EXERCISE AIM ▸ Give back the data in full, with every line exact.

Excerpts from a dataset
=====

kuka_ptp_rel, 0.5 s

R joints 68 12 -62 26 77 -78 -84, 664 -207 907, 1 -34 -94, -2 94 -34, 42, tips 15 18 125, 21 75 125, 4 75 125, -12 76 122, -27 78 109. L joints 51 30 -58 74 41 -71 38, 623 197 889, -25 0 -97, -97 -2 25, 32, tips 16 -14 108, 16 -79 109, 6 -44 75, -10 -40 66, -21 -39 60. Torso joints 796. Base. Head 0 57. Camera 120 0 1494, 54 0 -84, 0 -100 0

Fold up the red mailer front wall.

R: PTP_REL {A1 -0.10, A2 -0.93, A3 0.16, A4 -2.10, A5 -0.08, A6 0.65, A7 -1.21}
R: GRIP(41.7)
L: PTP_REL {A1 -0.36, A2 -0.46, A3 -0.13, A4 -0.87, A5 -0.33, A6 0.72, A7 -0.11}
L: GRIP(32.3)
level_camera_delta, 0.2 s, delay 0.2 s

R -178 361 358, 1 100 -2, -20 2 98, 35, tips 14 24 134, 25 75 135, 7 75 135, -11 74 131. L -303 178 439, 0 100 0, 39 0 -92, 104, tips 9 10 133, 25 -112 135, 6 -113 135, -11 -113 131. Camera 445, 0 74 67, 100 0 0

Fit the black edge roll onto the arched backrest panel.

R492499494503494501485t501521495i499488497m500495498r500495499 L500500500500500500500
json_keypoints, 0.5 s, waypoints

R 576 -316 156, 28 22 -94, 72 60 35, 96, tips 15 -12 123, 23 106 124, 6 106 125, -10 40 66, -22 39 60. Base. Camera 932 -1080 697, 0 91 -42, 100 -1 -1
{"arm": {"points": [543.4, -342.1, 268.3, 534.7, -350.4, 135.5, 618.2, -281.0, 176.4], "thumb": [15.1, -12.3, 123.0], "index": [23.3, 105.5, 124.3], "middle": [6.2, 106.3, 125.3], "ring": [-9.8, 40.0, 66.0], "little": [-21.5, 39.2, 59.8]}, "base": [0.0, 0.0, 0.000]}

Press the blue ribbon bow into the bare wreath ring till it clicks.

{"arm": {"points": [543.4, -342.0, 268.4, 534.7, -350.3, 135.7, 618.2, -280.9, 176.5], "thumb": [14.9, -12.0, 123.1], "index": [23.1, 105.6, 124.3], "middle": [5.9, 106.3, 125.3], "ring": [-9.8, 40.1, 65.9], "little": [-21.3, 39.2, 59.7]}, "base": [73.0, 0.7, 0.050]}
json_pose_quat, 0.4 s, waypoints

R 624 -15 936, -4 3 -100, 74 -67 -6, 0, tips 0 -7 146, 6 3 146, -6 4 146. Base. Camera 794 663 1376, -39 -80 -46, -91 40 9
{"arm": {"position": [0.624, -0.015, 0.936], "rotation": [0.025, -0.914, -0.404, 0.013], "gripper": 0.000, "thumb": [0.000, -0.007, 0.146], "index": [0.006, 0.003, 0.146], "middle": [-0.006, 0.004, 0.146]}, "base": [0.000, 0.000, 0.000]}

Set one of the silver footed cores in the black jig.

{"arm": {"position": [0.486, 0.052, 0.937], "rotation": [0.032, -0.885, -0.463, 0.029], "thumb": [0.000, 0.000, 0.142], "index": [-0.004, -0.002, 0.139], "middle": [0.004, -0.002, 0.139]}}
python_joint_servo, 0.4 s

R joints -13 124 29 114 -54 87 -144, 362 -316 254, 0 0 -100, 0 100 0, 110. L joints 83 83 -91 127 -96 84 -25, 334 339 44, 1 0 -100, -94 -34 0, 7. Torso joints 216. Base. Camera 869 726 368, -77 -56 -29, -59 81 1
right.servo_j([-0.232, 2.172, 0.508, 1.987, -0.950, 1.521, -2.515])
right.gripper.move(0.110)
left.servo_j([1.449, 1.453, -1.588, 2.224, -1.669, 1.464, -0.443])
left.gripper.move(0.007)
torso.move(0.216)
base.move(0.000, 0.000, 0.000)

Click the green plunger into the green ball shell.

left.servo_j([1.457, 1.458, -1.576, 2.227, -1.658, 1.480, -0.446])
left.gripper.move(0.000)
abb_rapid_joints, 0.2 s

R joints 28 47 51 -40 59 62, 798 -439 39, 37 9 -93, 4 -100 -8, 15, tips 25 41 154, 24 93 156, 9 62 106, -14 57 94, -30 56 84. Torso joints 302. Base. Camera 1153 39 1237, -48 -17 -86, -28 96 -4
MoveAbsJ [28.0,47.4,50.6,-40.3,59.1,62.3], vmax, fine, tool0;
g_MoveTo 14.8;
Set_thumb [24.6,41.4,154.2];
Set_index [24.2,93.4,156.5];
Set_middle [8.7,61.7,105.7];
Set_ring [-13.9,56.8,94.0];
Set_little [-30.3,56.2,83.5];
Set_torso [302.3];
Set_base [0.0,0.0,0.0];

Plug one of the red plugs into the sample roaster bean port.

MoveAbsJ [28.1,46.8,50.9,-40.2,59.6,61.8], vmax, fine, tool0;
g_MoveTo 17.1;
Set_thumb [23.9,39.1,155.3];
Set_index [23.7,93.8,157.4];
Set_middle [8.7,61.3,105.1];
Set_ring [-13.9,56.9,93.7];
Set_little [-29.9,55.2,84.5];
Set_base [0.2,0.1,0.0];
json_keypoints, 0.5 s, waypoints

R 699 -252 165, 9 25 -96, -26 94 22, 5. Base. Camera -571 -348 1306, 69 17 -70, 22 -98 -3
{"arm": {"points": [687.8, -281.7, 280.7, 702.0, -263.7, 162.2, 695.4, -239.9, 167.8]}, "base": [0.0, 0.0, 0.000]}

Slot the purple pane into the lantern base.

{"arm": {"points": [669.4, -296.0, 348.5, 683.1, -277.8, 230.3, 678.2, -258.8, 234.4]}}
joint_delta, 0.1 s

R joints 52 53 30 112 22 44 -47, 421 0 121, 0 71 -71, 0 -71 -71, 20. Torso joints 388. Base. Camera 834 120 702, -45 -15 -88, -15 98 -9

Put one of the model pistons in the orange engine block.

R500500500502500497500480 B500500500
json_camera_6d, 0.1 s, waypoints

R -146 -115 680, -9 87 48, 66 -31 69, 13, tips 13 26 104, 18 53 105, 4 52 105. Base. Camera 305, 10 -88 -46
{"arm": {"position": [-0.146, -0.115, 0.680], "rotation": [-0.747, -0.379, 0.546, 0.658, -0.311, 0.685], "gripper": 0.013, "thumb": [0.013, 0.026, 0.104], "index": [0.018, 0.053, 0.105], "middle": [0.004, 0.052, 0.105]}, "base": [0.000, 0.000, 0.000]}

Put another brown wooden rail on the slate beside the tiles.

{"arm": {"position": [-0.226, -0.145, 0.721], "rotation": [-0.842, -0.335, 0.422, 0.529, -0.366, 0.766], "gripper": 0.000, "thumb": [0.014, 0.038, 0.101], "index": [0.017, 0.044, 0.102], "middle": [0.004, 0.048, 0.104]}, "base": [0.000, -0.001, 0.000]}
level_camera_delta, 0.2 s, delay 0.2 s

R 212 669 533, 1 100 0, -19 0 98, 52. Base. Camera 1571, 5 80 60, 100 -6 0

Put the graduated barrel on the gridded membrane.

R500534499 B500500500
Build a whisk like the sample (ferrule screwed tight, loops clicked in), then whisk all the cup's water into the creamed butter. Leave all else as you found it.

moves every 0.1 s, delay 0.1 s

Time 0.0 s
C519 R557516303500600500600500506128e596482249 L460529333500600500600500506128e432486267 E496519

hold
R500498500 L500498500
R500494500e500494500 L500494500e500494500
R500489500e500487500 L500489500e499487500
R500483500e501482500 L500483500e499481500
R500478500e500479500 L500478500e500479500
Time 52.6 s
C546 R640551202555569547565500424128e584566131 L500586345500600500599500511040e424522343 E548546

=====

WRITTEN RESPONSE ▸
kuka_ptp_rel, 0.5 s

R joints 68 12 -62 26 77 -78 -84, 664 -207 907, 1 -34 -94, -2 94 -34, 42, tips 15 18 125, 21 75 125, 4 75 125, -12 76 122, -27 78 109. L joints 51 30 -58 74 41 -71 38, 623 197 889, -25 0 -97, -97 -2 25, 32, tips 16 -14 108, 16 -79 109, 6 -44 75, -10 -40 66, -21 -39 60. Torso joints 796. Base. Head 0 57. Camera 120 0 1494, 54 0 -84, 0 -100 0

Fold up the red mailer front wall.

R: PTP_REL {A1 -0.10, A2 -0.93, A3 0.16, A4 -2.10, A5 -0.08, A6 0.65, A7 -1.21}
R: GRIP(41.7)
L: PTP_REL {A1 -0.36, A2 -0.46, A3 -0.13, A4 -0.87, A5 -0.33, A6 0.72, A7 -0.11}
L: GRIP(32.3)
level_camera_delta, 0.2 s, delay 0.2 s

R -178 361 358, 1 100 -2, -20 2 98, 35, tips 14 24 134, 25 75 135, 7 75 135, -11 74 131. L -303 178 439, 0 100 0, 39 0 -92, 104, tips 9 10 133, 25 -112 135, 6 -113 135, -11 -113 131. Camera 445, 0 74 67, 100 0 0

Fit the black edge roll onto the arched backrest panel.

R492499494503494501485t501521495i499488497m500495498r500495499 L500500500500500500500
json_keypoints, 0.5 s, waypoints

R 576 -316 156, 28 22 -94, 72 60 35, 96, tips 15 -12 123, 23 106 124, 6 106 125, -10 40 66, -22 39 60. Base. Camera 932 -1080 697, 0 91 -42, 100 -1 -1
{"arm": {"points": [543.4, -342.1, 268.3, 534.7, -350.4, 135.5, 618.2, -281.0, 176.4], "thumb": [15.1, -12.3, 123.0], "index": [23.3, 105.5, 124.3], "middle": [6.2, 106.3, 125.3], "ring": [-9.8, 40.0, 66.0], "little": [-21.5, 39.2, 59.8]}, "base": [0.0, 0.0, 0.000]}

Press the blue ribbon bow into the bare wreath ring till it clicks.

{"arm": {"points": [543.4, -342.0, 268.4, 534.7, -350.3, 135.7, 618.2, -280.9, 176.5], "thumb": [14.9, -12.0, 123.1], "index": [23.1, 105.6, 124.3], "middle": [5.9, 106.3, 125.3], "ring": [-9.8, 40.1, 65.9], "little": [-21.3, 39.2, 59.7]}, "base": [73.0, 0.7, 0.050]}
json_pose_quat, 0.4 s, waypoints

R 624 -15 936, -4 3 -100, 74 -67 -6, 0, tips 0 -7 146, 6 3 146, -6 4 146. Base. Camera 794 663 1376, -39 -80 -46, -91 40 9
{"arm": {"position": [0.624, -0.015, 0.936], "rotation": [0.025, -0.914, -0.404, 0.013], "gripper": 0.000, "thumb": [0.000, -0.007, 0.146], "index": [0.006, 0.003, 0.146], "middle": [-0.006, 0.004, 0.146]}, "base": [0.000, 0.000, 0.000]}

Set one of the silver footed cores in the black jig.

{"arm": {"position": [0.486, 0.052, 0.937], "rotation": [0.032, -0.885, -0.463, 0.029], "thumb": [0.000, 0.000, 0.142], "index": [-0.004, -0.002, 0.139], "middle": [0.004, -0.002, 0.139]}}
python_joint_servo, 0.4 s

R joints -13 124 29 114 -54 87 -144, 362 -316 254, 0 0 -100, 0 100 0, 110. L joints 83 83 -91 127 -96 84 -25, 334 339 44, 1 0 -100, -94 -34 0, 7. Torso joints 216. Base. Camera 869 726 368, -77 -56 -29, -59 81 1
right.servo_j([-0.232, 2.172, 0.508, 1.987, -0.950, 1.521, -2.515])
right.gripper.move(0.110)
left.servo_j([1.449, 1.453, -1.588, 2.224, -1.669, 1.464, -0.443])
left.gripper.move(0.007)
torso.move(0.216)
base.move(0.000, 0.000, 0.000)

Click the green plunger into the green ball shell.

left.servo_j([1.457, 1.458, -1.576, 2.227, -1.658, 1.480, -0.446])
left.gripper.move(0.000)
abb_rapid_joints, 0.2 s

R joints 28 47 51 -40 59 62, 798 -439 39, 37 9 -93, 4 -100 -8, 15, tips 25 41 154, 24 93 156, 9 62 106, -14 57 94, -30 56 84. Torso joints 302. Base. Camera 1153 39 1237, -48 -17 -86, -28 96 -4
MoveAbsJ [28.0,47.4,50.6,-40.3,59.1,62.3], vmax, fine, tool0;
g_MoveTo 14.8;
Set_thumb [24.6,41.4,154.2];
Set_index [24.2,93.4,156.5];
Set_middle [8.7,61.7,105.7];
Set_ring [-13.9,56.8,94.0];
Set_little [-30.3,56.2,83.5];
Set_torso [302.3];
Set_base [0.0,0.0,0.0];

Plug one of the red plugs into the sample roaster bean port.

MoveAbsJ [28.1,46.8,50.9,-40.2,59.6,61.8], vmax, fine, tool0;
g_MoveTo 17.1;
Set_thumb [23.9,39.1,155.3];
Set_index [23.7,93.8,157.4];
Set_middle [8.7,61.3,105.1];
Set_ring [-13.9,56.9,93.7];
Set_little [-29.9,55.2,84.5];
Set_base [0.2,0.1,0.0];
json_keypoints, 0.5 s, waypoints

R 699 -252 165, 9 25 -96, -26 94 22, 5. Base. Camera -571 -348 1306, 69 17 -70, 22 -98 -3
{"arm": {"points": [687.8, -281.7, 280.7, 702.0, -263.7, 162.2, 695.4, -239.9, 167.8]}, "base": [0.0, 0.0, 0.000]}

Slot the purple pane into the lantern base.

{"arm": {"points": [669.4, -296.0, 348.5, 683.1, -277.8, 230.3, 678.2, -258.8, 234.4]}}
joint_delta, 0.1 s

R joints 52 53 30 112 22 44 -47, 421 0 121, 0 71 -71, 0 -71 -71, 20. Torso joints 388. Base. Camera 834 120 702, -45 -15 -88, -15 98 -9

Put one of the model pistons in the orange engine block.

R500500500502500497500480 B500500500
json_camera_6d, 0.1 s, waypoints

R -146 -115 680, -9 87 48, 66 -31 69, 13, tips 13 26 104, 18 53 105, 4 52 105. Base. Camera 305, 10 -88 -46
{"arm": {"position": [-0.146, -0.115, 0.680], "rotation": [-0.747, -0.379, 0.546, 0.658, -0.311, 0.685], "gripper": 0.013, "thumb": [0.013, 0.026, 0.104], "index": [0.018, 0.053, 0.105], "middle": [0.004, 0.052, 0.105]}, "base": [0.000, 0.000, 0.000]}

Put another brown wooden rail on the slate beside the tiles.

{"arm": {"position": [-0.226, -0.145, 0.721], "rotation": [-0.842, -0.335, 0.422, 0.529, -0.366, 0.766], "gripper": 0.000, "thumb": [0.014, 0.038, 0.101], "index": [0.017, 0.044, 0.102], "middle": [0.004, 0.048, 0.104]}, "base": [0.000, -0.001, 0.000]}
level_camera_delta, 0.2 s, delay 0.2 s

R 212 669 533, 1 100 0, -19 0 98, 52. Base. Camera 1571, 5 80 60, 100 -6 0

Put the graduated barrel on the gridded membrane.

R500534499 B500500500
Build a whisk like the sample (ferrule screwed tight, loops clicked in), then whisk all the cup's water into the creamed butter. Leave all else as you found it.

moves every 0.1 s, delay 0.1 s

Time 0.0 s
C519 R557516303500600500600500506128e596482249 L460529333500600500600500506128e432486267 E496519

hold
R500498500 L500498500
R500494500e500494500 L500494500e500494500
R500489500e500487500 L500489500e499487500
R500483500e501482500 L500483500e499481500
R500478500e500479500 L500478500e500479500
Time 52.6 s
C546 R640551202555569547565500424128e584566131 L500586345500600500599500511040e424522343 E548546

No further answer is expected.